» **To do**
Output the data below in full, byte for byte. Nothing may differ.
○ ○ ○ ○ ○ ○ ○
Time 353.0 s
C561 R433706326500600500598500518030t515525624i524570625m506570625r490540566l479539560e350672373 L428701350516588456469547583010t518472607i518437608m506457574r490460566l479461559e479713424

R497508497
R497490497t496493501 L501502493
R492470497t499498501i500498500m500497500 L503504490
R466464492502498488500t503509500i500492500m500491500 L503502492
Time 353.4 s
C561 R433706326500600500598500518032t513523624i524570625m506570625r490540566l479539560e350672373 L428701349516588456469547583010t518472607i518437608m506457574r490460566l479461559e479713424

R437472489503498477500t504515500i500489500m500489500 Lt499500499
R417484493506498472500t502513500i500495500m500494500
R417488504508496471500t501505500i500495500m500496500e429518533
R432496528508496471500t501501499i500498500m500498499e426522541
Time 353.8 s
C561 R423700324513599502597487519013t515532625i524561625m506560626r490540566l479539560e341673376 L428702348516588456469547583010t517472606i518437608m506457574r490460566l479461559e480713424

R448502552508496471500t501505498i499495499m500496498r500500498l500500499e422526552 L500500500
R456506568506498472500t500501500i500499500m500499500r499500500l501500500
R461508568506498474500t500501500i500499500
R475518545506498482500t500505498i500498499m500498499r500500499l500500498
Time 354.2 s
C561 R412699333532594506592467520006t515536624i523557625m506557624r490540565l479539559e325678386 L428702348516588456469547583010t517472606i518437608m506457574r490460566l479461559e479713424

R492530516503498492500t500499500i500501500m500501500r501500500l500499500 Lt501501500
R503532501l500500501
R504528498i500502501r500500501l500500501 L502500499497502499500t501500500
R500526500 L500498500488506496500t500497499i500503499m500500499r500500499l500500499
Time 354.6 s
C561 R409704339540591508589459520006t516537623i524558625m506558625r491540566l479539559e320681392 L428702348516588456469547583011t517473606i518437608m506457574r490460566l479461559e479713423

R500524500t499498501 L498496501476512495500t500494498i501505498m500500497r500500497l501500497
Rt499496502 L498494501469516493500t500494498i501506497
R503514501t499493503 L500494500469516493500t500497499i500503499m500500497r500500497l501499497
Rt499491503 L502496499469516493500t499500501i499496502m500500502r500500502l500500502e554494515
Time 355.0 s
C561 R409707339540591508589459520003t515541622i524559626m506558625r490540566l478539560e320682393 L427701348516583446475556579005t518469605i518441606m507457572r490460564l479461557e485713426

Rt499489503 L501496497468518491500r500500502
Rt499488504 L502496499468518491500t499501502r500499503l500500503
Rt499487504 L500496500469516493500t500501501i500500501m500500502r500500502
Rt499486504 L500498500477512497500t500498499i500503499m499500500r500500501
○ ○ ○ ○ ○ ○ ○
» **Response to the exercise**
Time 353.0 s
C561 R433706326500600500598500518030t515525624i524570625m506570625r490540566l479539560e350672373 L428701350516588456469547583010t518472607i518437608m506457574r490460566l479461559e479713424

R497508497
R497490497t496493501 L501502493
R492470497t499498501i500498500m500497500 L503504490
R466464492502498488500t503509500i500492500m500491500 L503502492
Time 353.4 s
C561 R433706326500600500598500518032t513523624i524570625m506570625r490540566l479539560e350672373 L428701349516588456469547583010t518472607i518437608m506457574r490460566l479461559e479713424

R437472489503498477500t504515500i500489500m500489500 Lt499500499
R417484493506498472500t502513500i500495500m500494500
R417488504508496471500t501505500i500495500m500496500e429518533
R432496528508496471500t501501499i500498500m500498499e426522541
Time 353.8 s
C561 R423700324513599502597487519013t515532625i524561625m506560626r490540566l479539560e341673376 L428702348516588456469547583010t517472606i518437608m506457574r490460566l479461559e480713424

R448502552508496471500t501505498i499495499m500496498r500500498l500500499e422526552 L500500500
R456506568506498472500t500501500i500499500m500499500r499500500l501500500
R461508568506498474500t500501500i500499500
R475518545506498482500t500505498i500498499m500498499r500500499l500500498
Time 354.2 s
C561 R412699333532594506592467520006t515536624i523557625m506557624r490540565l479539559e325678386 L428702348516588456469547583010t517472606i518437608m506457574r490460566l479461559e479713424

R492530516503498492500t500499500i500501500m500501500r501500500l500499500 Lt501501500
R503532501l500500501
R504528498i500502501r500500501l500500501 L502500499497502499500t501500500
R500526500 L500498500488506496500t500497499i500503499m500500499r500500499l500500499
Time 354.6 s
C561 R409704339540591508589459520006t516537623i524558625m506558625r491540566l479539559e320681392 L428702348516588456469547583011t517473606i518437608m506457574r490460566l479461559e479713423

R500524500t499498501 L498496501476512495500t500494498i501505498m500500497r500500497l501500497
Rt499496502 L498494501469516493500t500494498i501506497
R503514501t499493503 L500494500469516493500t500497499i500503499m500500497r500500497l501499497
Rt499491503 L502496499469516493500t499500501i499496502m500500502r500500502l500500502e554494515
Time 355.0 s
C561 R409707339540591508589459520003t515541622i524559626m506558625r490540566l478539560e320682393 L427701348516583446475556579005t518469605i518441606m507457572r490460564l479461557e485713426

Rt499489503 L501496497468518491500r500500502
Rt499488504 L502496499468518491500t499501502r500499503l500500503
Rt499487504 L500496500469516493500t500501501i500500501m500500502r500500502
Rt499486504 L500498500477512497500t500498499i500503499m499500500r500500501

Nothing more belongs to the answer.